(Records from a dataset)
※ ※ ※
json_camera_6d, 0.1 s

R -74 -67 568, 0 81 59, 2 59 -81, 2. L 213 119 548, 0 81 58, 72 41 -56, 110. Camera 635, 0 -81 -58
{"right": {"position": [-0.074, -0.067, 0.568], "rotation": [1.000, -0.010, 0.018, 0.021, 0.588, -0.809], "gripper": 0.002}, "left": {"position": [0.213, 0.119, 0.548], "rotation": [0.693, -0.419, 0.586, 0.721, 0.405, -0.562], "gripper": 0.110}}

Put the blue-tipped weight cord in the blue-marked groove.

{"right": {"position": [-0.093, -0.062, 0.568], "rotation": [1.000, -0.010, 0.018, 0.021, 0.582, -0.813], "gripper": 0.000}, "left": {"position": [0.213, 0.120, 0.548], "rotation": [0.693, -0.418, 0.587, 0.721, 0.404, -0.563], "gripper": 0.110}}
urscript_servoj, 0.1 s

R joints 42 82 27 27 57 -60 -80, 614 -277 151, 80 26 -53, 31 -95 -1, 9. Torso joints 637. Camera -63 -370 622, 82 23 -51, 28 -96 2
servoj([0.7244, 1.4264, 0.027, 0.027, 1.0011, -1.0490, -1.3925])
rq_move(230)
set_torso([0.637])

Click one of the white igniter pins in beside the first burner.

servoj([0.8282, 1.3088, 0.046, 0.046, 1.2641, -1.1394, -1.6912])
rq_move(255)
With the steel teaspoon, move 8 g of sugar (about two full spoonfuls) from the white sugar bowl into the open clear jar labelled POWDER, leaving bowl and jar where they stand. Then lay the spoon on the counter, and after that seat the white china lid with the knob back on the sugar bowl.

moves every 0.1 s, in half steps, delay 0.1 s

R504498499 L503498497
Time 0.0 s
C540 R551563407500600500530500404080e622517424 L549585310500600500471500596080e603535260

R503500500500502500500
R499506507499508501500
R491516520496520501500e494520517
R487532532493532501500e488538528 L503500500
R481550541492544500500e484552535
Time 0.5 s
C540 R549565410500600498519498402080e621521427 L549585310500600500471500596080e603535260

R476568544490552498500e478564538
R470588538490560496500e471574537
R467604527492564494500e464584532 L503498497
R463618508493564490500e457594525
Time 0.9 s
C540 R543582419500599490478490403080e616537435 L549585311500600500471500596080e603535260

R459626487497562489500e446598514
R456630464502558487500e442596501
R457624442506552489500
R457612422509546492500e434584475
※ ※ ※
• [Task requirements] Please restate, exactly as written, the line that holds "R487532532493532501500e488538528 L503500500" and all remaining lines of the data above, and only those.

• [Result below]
R487532532493532501500e488538528 L503500500
R481550541492544500500e484552535
Time 0.5 s
C540 R549565410500600498519498402080e621521427 L549585310500600500471500596080e603535260

R476568544490552498500e478564538
R470588538490560496500e471574537
R467604527492564494500e464584532 L503498497
R463618508493564490500e457594525
Time 0.9 s
C540 R543582419500599490478490403080e616537435 L549585311500600500471500596080e603535260

R459626487497562489500e446598514
R456630464502558487500e442596501
R457624442506552489500
R457612422509546492500e434584475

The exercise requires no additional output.